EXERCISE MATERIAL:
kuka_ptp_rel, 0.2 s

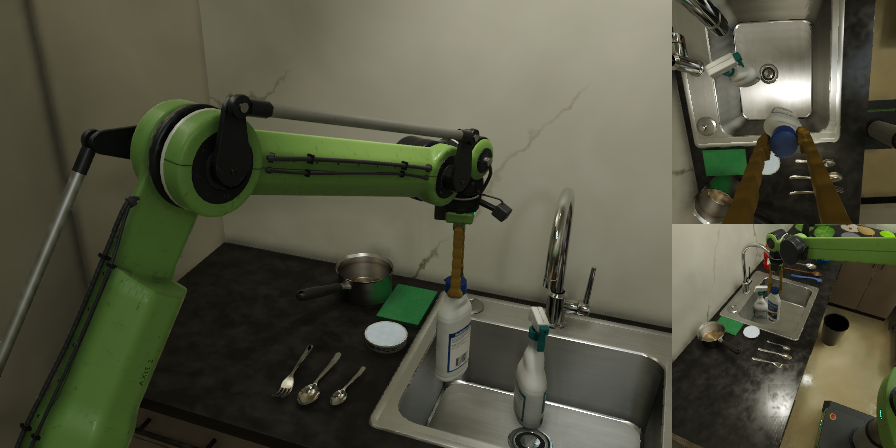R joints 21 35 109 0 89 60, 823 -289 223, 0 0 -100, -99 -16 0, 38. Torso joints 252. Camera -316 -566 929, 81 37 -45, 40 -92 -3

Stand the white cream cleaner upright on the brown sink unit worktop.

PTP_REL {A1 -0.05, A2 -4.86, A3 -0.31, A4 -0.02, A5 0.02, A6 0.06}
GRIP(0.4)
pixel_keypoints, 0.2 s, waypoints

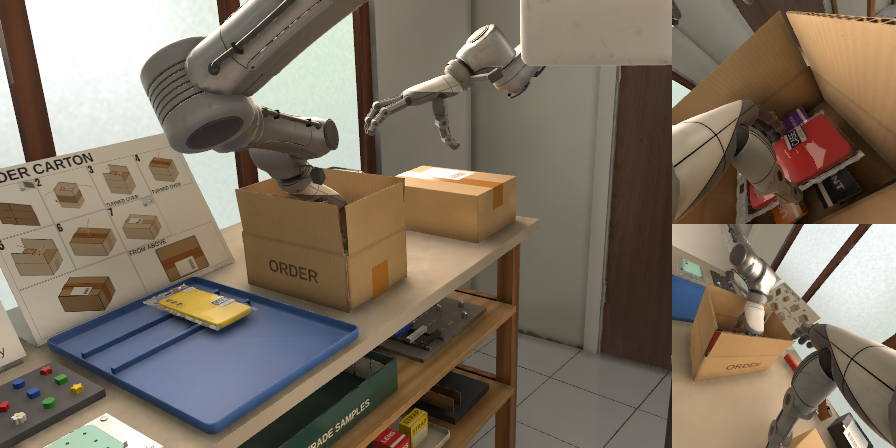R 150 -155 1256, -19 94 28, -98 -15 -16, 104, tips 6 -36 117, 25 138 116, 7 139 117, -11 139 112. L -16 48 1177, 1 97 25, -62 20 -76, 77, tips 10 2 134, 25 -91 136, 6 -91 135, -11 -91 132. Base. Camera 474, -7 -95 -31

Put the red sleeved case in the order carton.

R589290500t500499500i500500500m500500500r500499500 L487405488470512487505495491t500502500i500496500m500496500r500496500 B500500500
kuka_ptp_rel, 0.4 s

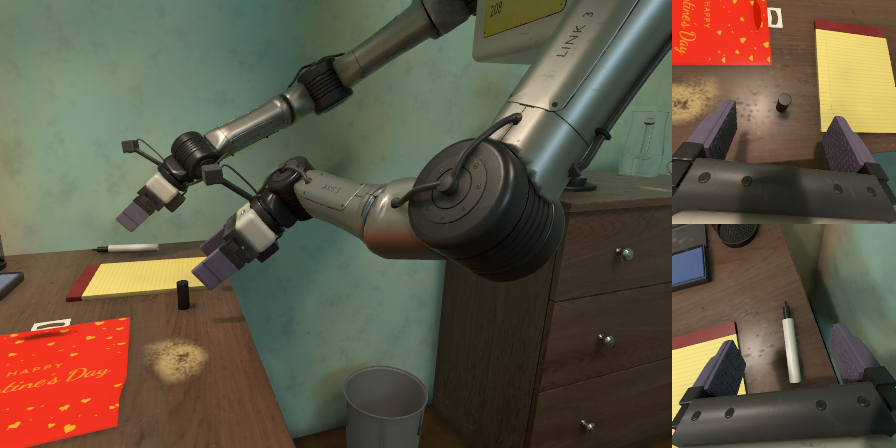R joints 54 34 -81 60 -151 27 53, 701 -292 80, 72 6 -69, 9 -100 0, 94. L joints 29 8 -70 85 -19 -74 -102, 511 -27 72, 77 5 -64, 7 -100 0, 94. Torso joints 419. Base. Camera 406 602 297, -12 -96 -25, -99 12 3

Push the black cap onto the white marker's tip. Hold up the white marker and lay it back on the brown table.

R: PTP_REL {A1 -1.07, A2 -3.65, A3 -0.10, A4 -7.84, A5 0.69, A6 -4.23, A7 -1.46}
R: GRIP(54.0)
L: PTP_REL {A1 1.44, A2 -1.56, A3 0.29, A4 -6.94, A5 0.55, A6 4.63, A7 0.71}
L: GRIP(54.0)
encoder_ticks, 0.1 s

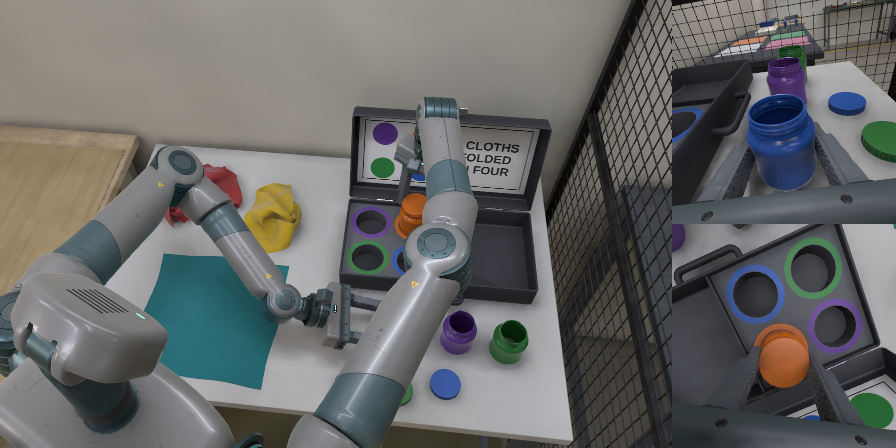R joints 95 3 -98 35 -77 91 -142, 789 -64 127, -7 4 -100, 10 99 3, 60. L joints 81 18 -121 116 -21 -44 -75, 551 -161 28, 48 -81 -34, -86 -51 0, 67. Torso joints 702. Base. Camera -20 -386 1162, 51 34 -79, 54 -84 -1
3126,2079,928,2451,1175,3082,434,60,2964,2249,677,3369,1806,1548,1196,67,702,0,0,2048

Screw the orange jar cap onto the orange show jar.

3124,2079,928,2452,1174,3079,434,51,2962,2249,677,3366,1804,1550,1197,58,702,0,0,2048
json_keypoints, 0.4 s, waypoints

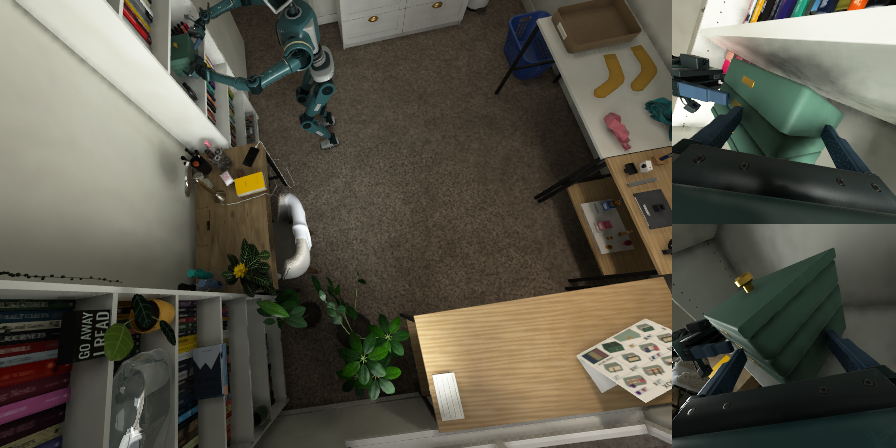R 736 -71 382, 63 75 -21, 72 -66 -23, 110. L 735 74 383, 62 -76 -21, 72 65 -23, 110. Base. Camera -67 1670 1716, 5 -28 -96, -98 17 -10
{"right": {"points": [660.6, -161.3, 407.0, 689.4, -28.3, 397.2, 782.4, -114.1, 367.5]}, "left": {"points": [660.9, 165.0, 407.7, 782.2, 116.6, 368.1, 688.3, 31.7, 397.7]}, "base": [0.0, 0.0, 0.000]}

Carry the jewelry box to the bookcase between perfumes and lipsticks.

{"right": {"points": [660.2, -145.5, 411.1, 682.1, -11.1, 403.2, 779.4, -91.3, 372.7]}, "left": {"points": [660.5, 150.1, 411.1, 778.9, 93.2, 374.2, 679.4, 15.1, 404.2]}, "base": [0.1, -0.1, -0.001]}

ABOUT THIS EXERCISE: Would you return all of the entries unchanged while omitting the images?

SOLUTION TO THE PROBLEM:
kuka_ptp_rel, 0.2 s

R joints 21 35 109 0 89 60, 823 -289 223, 0 0 -100, -99 -16 0, 38. Torso joints 252. Camera -316 -566 929, 81 37 -45, 40 -92 -3

Stand the white cream cleaner upright on the brown sink unit worktop.

PTP_REL {A1 -0.05, A2 -4.86, A3 -0.31, A4 -0.02, A5 0.02, A6 0.06}
GRIP(0.4)
pixel_keypoints, 0.2 s, waypoints

R 150 -155 1256, -19 94 28, -98 -15 -16, 104, tips 6 -36 117, 25 138 116, 7 139 117, -11 139 112. L -16 48 1177, 1 97 25, -62 20 -76, 77, tips 10 2 134, 25 -91 136, 6 -91 135, -11 -91 132. Base. Camera 474, -7 -95 -31

Put the red sleeved case in the order carton.

R589290500t500499500i500500500m500500500r500499500 L487405488470512487505495491t500502500i500496500m500496500r500496500 B500500500
kuka_ptp_rel, 0.4 s

R joints 54 34 -81 60 -151 27 53, 701 -292 80, 72 6 -69, 9 -100 0, 94. L joints 29 8 -70 85 -19 -74 -102, 511 -27 72, 77 5 -64, 7 -100 0, 94. Torso joints 419. Base. Camera 406 602 297, -12 -96 -25, -99 12 3

Push the black cap onto the white marker's tip. Hold up the white marker and lay it back on the brown table.

R: PTP_REL {A1 -1.07, A2 -3.65, A3 -0.10, A4 -7.84, A5 0.69, A6 -4.23, A7 -1.46}
R: GRIP(54.0)
L: PTP_REL {A1 1.44, A2 -1.56, A3 0.29, A4 -6.94, A5 0.55, A6 4.63, A7 0.71}
L: GRIP(54.0)
encoder_ticks, 0.1 s

R joints 95 3 -98 35 -77 91 -142, 789 -64 127, -7 4 -100, 10 99 3, 60. L joints 81 18 -121 116 -21 -44 -75, 551 -161 28, 48 -81 -34, -86 -51 0, 67. Torso joints 702. Base. Camera -20 -386 1162, 51 34 -79, 54 -84 -1
3126,2079,928,2451,1175,3082,434,60,2964,2249,677,3369,1806,1548,1196,67,702,0,0,2048

Screw the orange jar cap onto the orange show jar.

3124,2079,928,2452,1174,3079,434,51,2962,2249,677,3366,1804,1550,1197,58,702,0,0,2048
json_keypoints, 0.4 s, waypoints

R 736 -71 382, 63 75 -21, 72 -66 -23, 110. L 735 74 383, 62 -76 -21, 72 65 -23, 110. Base. Camera -67 1670 1716, 5 -28 -96, -98 17 -10
{"right": {"points": [660.6, -161.3, 407.0, 689.4, -28.3, 397.2, 782.4, -114.1, 367.5]}, "left": {"points": [660.9, 165.0, 407.7, 782.2, 116.6, 368.1, 688.3, 31.7, 397.7]}, "base": [0.0, 0.0, 0.000]}

Carry the jewelry box to the bookcase between perfumes and lipsticks.

{"right": {"points": [660.2, -145.5, 411.1, 682.1, -11.1, 403.2, 779.4, -91.3, 372.7]}, "left": {"points": [660.5, 150.1, 411.1, 778.9, 93.2, 374.2, 679.4, 15.1, 404.2]}, "base": [0.1, -0.1, -0.001]}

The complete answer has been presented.